Além disso, é importante lembrar a falta de coragem política de enfrentar a concentração de poder no setor da imprensa e das comunicações em sentido amplo. Não há argumentos de natureza jurídica, econômica ou democrática que justifiquem a existência desses conglomerados. Na maioria dos países há regras que evitam a horizontalização das atividades, ao contrário do que ocorre nas nossas terras. As oligarquias políticas regionais dominam a imprensa escrita, as rádios, as concessões de televisão e por aí vai. Ao manter intocável o atual estado de coisas favorecedor da concentração, os governos recentes foram perdendo sua credibilidade em um outro setor onde se esperava mudança. Com o agravante de tratar-se de uma área bastante sensível, pois estimula concentração de capital e de acesso à informação. O escândalo do todo-poderoso Murdoch está escancarado aí para quem quiser ver, mostrando o caminho a ser evitado.

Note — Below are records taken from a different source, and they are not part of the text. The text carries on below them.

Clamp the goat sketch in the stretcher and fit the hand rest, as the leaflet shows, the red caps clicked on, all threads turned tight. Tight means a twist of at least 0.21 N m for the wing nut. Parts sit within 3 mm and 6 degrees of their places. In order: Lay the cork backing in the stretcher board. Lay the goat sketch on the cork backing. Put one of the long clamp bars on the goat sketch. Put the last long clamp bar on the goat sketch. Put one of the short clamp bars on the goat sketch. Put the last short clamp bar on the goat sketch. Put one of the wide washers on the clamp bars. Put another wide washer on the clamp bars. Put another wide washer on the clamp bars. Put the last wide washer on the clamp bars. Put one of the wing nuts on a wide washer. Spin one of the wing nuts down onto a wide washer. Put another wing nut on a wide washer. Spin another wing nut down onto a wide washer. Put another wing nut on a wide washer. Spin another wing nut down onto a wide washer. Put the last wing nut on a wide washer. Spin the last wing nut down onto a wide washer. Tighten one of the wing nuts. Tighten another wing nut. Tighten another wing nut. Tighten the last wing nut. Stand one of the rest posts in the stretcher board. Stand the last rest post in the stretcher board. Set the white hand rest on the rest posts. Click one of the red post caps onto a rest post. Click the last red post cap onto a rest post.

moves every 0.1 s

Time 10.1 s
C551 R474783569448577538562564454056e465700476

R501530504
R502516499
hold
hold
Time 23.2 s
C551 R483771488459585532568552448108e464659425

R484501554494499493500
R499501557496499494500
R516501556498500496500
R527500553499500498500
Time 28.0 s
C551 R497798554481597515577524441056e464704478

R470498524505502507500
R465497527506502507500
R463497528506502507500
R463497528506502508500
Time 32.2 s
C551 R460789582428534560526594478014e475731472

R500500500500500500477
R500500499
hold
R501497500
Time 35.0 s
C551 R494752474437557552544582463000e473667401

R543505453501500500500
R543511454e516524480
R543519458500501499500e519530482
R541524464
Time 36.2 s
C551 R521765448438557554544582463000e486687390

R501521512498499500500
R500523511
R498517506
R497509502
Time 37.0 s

Por fim, é importante registrar que a concentração em si mesma nem sempre é negativa para a sociedade. Há setores em que os recursos necessários exigem empresas de grande porte e poucas conseguem se manter na atividade. O caso da infra-estrutura é típico. E aqui, justamente, entra a ação do Estado, seja na condição de proprietário da empresa pública ou como órgão regulador das atividades do setor. A idéia é assegurar retorno social desse tipo mercado concentrado, de modo que os preços e a qualidade dos serviços oferecidos estejam compatíveis com as necessidades da população. E não adianta tentar escamotear a natureza das decisões políticas, com a já gasta desculpa retórica dos “elementos técnicos envolvidos na questão”. Há sempre, ao menos, dois lados com interesses opostos. E os governos têm adotado, de forma sistemática, os interesses das empresas envolvidas com a concentração.
Paulo Kliass, Doutor em economia pela Universidade de Paris 10 (Nanterre) especialista em Políticas Públicas e Gestão Governamental, do governo federal.